Il fatturato del Ramo Auto ammonta a 26.806 milioni di euro, in crescita del 9,3% rispetto al primo semestre 2025. Questo risultato comprende un effetto cambio negativo pari a -0,9 punti, principalmente dovuto alla svalutazione della Lira turca, della sterlina e del Peso argentino. A tassi di cambio costanti, è aumentato del 10,2%, soprattutto a causa dei seguenti fattori: il calo dello 0,4% delle immatricolazioni è stato compensato dalla modesta riduzione degli stock della rete dei concessionari indipendenti nel primo semestre 2026 rispetto al primo semestre 2025. Al 30 giugno 2026, gli stock complessivi dei veicoli nuovi si attestano a 546.000 veicoli, di cui 430.000 dei concessionari indipendenti e 116.000 del Gruppo. Questo livello di stock consentirà al Gruppo di gestire le operazioni con fluidità nel secondo semestre, tradizionalmente più forte in termini di immatricolazioni.
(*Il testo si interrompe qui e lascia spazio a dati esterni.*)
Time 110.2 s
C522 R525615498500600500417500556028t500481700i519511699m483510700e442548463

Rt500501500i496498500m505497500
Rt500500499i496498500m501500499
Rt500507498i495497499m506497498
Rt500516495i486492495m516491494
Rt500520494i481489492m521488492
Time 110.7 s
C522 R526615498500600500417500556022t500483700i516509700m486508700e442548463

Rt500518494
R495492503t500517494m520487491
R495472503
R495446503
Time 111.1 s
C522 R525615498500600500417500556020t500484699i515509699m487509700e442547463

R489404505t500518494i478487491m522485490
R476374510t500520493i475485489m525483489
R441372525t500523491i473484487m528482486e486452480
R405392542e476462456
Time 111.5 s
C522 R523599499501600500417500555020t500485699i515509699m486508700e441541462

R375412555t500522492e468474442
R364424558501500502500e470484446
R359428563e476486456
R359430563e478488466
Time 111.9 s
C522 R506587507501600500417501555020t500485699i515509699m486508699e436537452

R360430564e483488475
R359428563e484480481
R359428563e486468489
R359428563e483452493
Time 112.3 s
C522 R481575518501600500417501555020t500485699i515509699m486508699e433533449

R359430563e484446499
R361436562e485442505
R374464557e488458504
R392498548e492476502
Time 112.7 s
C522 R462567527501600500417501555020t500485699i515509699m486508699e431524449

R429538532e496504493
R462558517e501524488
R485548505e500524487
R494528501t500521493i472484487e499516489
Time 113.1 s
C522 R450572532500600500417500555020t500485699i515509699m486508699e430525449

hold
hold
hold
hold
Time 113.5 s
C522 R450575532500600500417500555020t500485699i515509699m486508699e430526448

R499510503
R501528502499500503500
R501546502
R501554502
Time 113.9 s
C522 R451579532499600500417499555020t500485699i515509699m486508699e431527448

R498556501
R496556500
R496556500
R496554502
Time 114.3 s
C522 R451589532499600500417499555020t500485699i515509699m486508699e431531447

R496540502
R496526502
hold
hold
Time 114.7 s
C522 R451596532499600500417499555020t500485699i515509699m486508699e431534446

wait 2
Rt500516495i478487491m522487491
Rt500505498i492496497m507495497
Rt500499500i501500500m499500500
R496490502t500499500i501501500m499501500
Renault Group prevede stock complessivi a fine 2026 inferiori rispetto a fine giugno 2026; effetto vendite ai partner fortemente positivo per +5,9 punti. Quest’andamento è dovuto soprattutto ai buoni risultati dei programmi condotti con i partner. Comprende anche i cambiamenti di perimetro: integrazione di RNAIPL nel perimetro di consolidamento dal 1° agosto 2025, per circa 380 milioni di euro; potenziamento della distribuzione dei veicoli di Geely in Brasile. La produzione locale da parte della joint-venture Renault do Brasil dovrebbe cominciare in estate; Solido effetto mix prodotto per +3,2 punti, imputabile in particolare al successo dei veicoli elettrici, alla fase di transizione tra Clio V e Clio VI e, in una certa misura, a Master. L’effetto positivo continuerà nel prossimo semestre; Effetto prezzi positivo per 0,9 punti, con aumenti dei prezzi sui mercati internazionali per compensare i tassi di cambio che sono stati in parte controbilanciati dalla pressione sui prezzi in Europa, che dovrebbe continuare per tutto l’anno; Effetto mix geografico negativo per -0,7 punti, essenzialmente dovuto alla crescita delle vendite sui mercati internazionali, soprattutto in India e Turchia; Effetto “Altro” positivo per +0,7 punti, dovuto soprattutto al calo delle vendite con impegno di riacquisto dai noleggiatori a breve termine.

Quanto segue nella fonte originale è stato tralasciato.